You are viewing a plain text version of this content. The canonical link for it is here.
Posted to java-user@lucene.apache.org by Vitaly Funstein <vf...@gmail.com> on 2013/10/11 04:01:04 UTC

Cost of keeping around IndexReader instances

Hello,

I am trying to weigh some ideas for implementing paged search functionality
in our system, which has these basic requirements:

   - Using Solr is not an option (at the moment).
   - Any Lucene 4.x version can be used.
   - Result pagination is driven by the user application code.
   - User app can request a subset of results, without sequentially
   iterating from start, by specifying start/end of range. The subset must
   correspond to exact part of the full set that matches specified offsets, if
   that had been requested to begin with, i.e. for each query, result set must
   be "stable.
   - Result set must also be detached from live data, i.e. concurrent
   mutations must not be reflected in results, throughout lifecycle of the
   whole set.

At the moment, I have come up with two different approaches to solve this,
and would like some input.

In each case, the common part is to use ReaderManager, tied to IndexWriter
on the index. For each new query received, call
ReaderManager.maybeRefresh(), followed by acquire(), but also do the
refresh in the background, on a timer - this is as recommended by the docs.
But here are the differences.

   1. Initial idea
      - When a new query is executed, I cache the DirectoryReader instance
      returned by acquire(), associating with the query itself.
      - Use a simple custom Collector that slurps in all doc ids for
      matches, and keeps them in memory, in a plain array.
      - Subsequent requests for individual result "pages" for that query
      use the cached reader, to meet the "snapshot" requirement,
referencing doc
      ids at the requested offsets, i.e. IndexReader.document(id)... or I might
      use DocValues - that's still TBD, the key is that I reuse previously
      collected doc id.
      - When the app is done with the results, it indicates so and I call
      ReaderManager.release(), all collected ids are also cleared.
   2. Alternate method
      - On query execution, fully materialize result objects from search
      and persist them in binary form in a secondary index. These are basically
      serialized POJOs, indexed by a unique combination of
      requester/query/position ids.
      - Once generated, these results never change until deleted from the
      secondary index due to app-driven cleanup.
      - Result block requests run against this index, and not the live data.
      - After materializing result set, original IndexReader (from primary
      index) is released.
      - Thus, IndexReader instances are only kept around during query
      handling.

So the questions I have here are:

   - Is my assumption correct that once opened, a particular IndexReader
   instance cannot see subsequent changes to the index it was opened on? If
   so, does every open imply an inline commit on the writer?
   - What is the cost of keeping readers around in method 1, preventing
   them from closing - in terms of memory, file handle and locks?

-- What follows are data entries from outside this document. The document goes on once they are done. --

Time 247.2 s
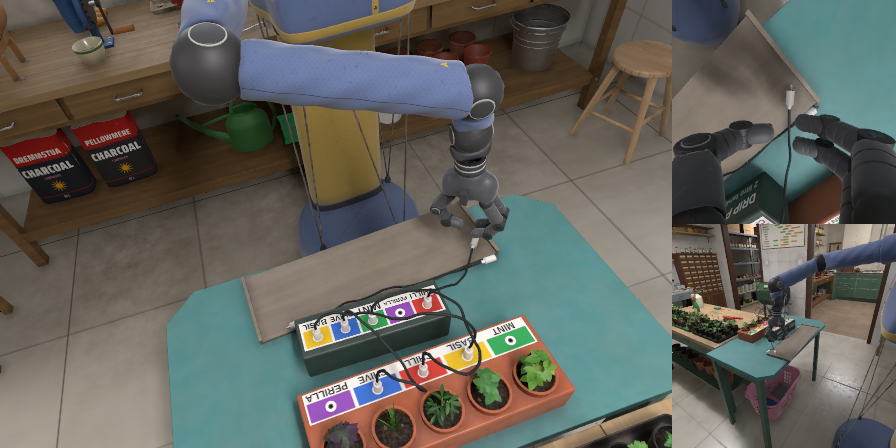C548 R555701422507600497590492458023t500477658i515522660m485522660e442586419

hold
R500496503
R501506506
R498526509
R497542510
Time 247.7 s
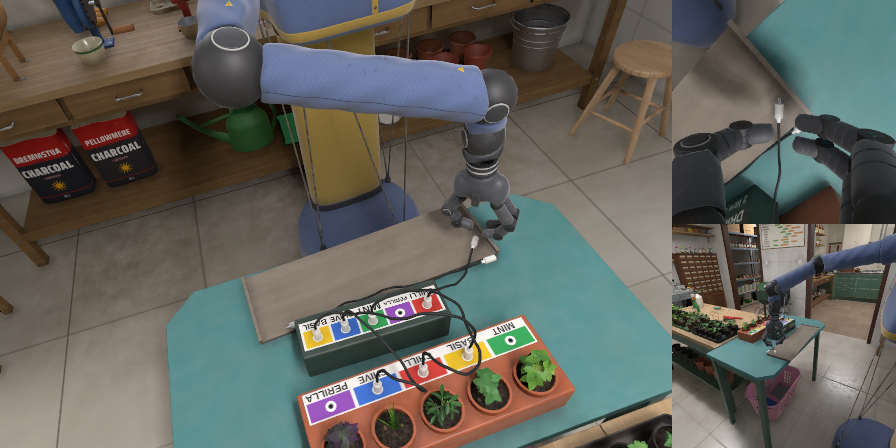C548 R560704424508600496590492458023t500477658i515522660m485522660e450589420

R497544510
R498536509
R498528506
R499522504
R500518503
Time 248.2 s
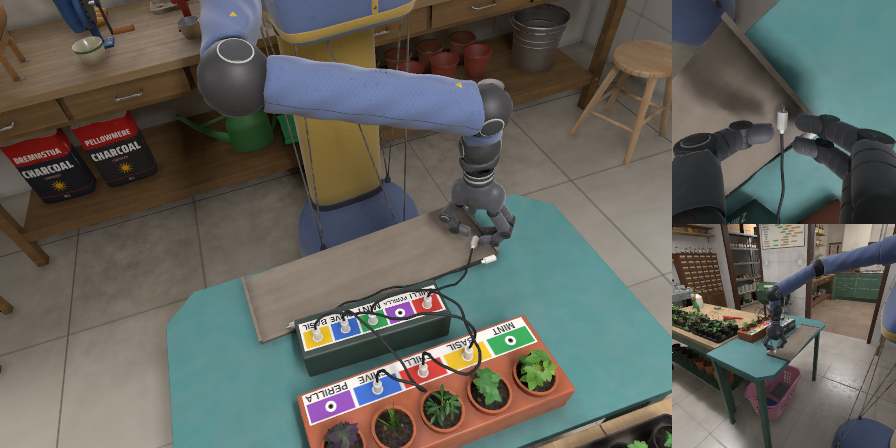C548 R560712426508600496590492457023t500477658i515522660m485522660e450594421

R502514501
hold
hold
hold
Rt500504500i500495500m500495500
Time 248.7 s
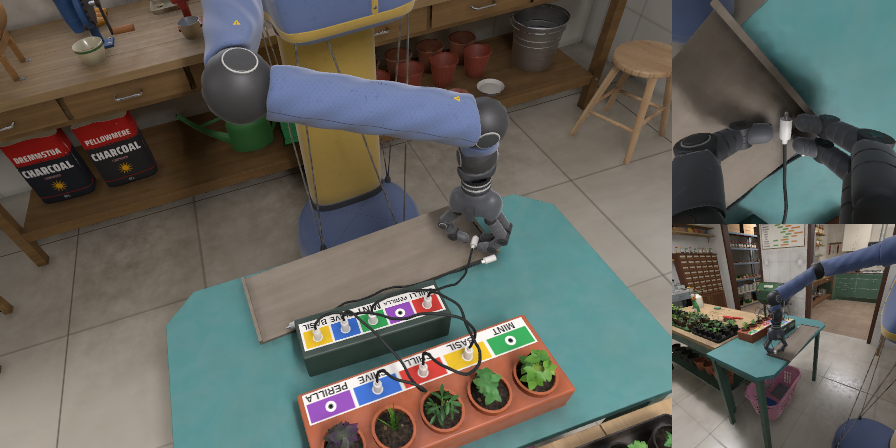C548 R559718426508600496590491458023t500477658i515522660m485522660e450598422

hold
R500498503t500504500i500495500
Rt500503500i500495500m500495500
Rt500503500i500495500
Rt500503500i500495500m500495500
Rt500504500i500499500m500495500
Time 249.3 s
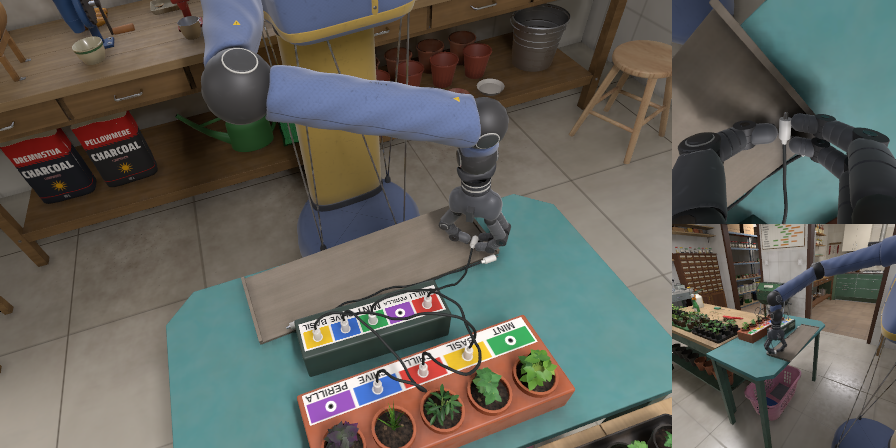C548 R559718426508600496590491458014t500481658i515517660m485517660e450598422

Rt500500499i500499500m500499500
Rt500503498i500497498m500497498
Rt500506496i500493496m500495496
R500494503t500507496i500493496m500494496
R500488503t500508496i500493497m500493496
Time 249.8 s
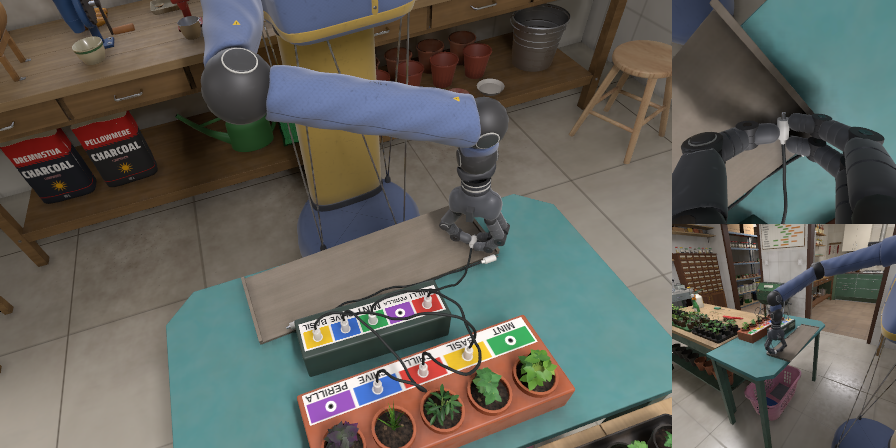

Of course, in either approach, I plan on using a global result set limit to
prevent misuse, similar to how a database might set a limit on open result
cursors. But this limit would be dependent on the method chosen from above,
so any hints would be appreciated.

Re: Cost of keeping around IndexReader instances

Posted by Vitaly Funstein <vf...@gmail.com>.
UPDATE: I went with method 1, i.e. keeping IndexReader instances open
between requests. Which brings me back to the original questions - is there
any way of quantifying the impact of not closing a particular IndexReader?
Does this depend on # of segments per index, open file count etc?


On Thu, Oct 10, 2013 at 7:01 PM, Vitaly Funstein <vf...@gmail.com>wrote:

> Hello,
>
> I am trying to weigh some ideas for implementing paged search
> functionality in our system, which has these basic requirements:
>
>    - Using Solr is not an option (at the moment).
>    - Any Lucene 4.x version can be used.
>    - Result pagination is driven by the user application code.
>    - User app can request a subset of results, without sequentially
>    iterating from start, by specifying start/end of range. The subset must
>    correspond to exact part of the full set that matches specified offsets, if
>    that had been requested to begin with, i.e. for each query, result set must
>    be "stable.
>    - Result set must also be detached from live data, i.e. concurrent
>    mutations must not be reflected in results, throughout lifecycle of the
>    whole set.
>
> At the moment, I have come up with two different approaches to solve this,
> and would like some input.
>
> In each case, the common part is to use ReaderManager, tied to IndexWriter
> on the index. For each new query received, call
> ReaderManager.maybeRefresh(), followed by acquire(), but also do the
> refresh in the background, on a timer - this is as recommended by the docs.
> But here are the differences.
>
>    1. Initial idea
>       - When a new query is executed, I cache the DirectoryReader
>       instance returned by acquire(), associating with the query itself.
>       - Use a simple custom Collector that slurps in all doc ids for
>       matches, and keeps them in memory, in a plain array.
>       - Subsequent requests for individual result "pages" for that query
>       use the cached reader, to meet the "snapshot" requirement, referencing doc
>       ids at the requested offsets, i.e. IndexReader.document(id)... or I might
>       use DocValues - that's still TBD, the key is that I reuse previously
>       collected doc id.
>       - When the app is done with the results, it indicates so and I call
>       ReaderManager.release(), all collected ids are also cleared.
>    2. Alternate method
>       - On query execution, fully materialize result objects from search
>       and persist them in binary form in a secondary index. These are basically
>       serialized POJOs, indexed by a unique combination of
>       requester/query/position ids.
>       - Once generated, these results never change until deleted from the
>       secondary index due to app-driven cleanup.
>       - Result block requests run against this index, and not the live
>       data.
>       - After materializing result set, original IndexReader (from
>       primary index) is released.
>       - Thus, IndexReader instances are only kept around during query
>       handling.
>
> So the questions I have here are:
>
>    - Is my assumption correct that once opened, a particular IndexReader
>    instance cannot see subsequent changes to the index it was opened on? If
>    so, does every open imply an inline commit on the writer?
>    - What is the cost of keeping readers around in method 1, preventing
>    them from closing - in terms of memory, file handle and locks?
>
> Of course, in either approach, I plan on using a global result set limit
> to prevent misuse, similar to how a database might set a limit on open
> result cursors. But this limit would be dependent on the method chosen from
> above, so any hints would be appreciated.
>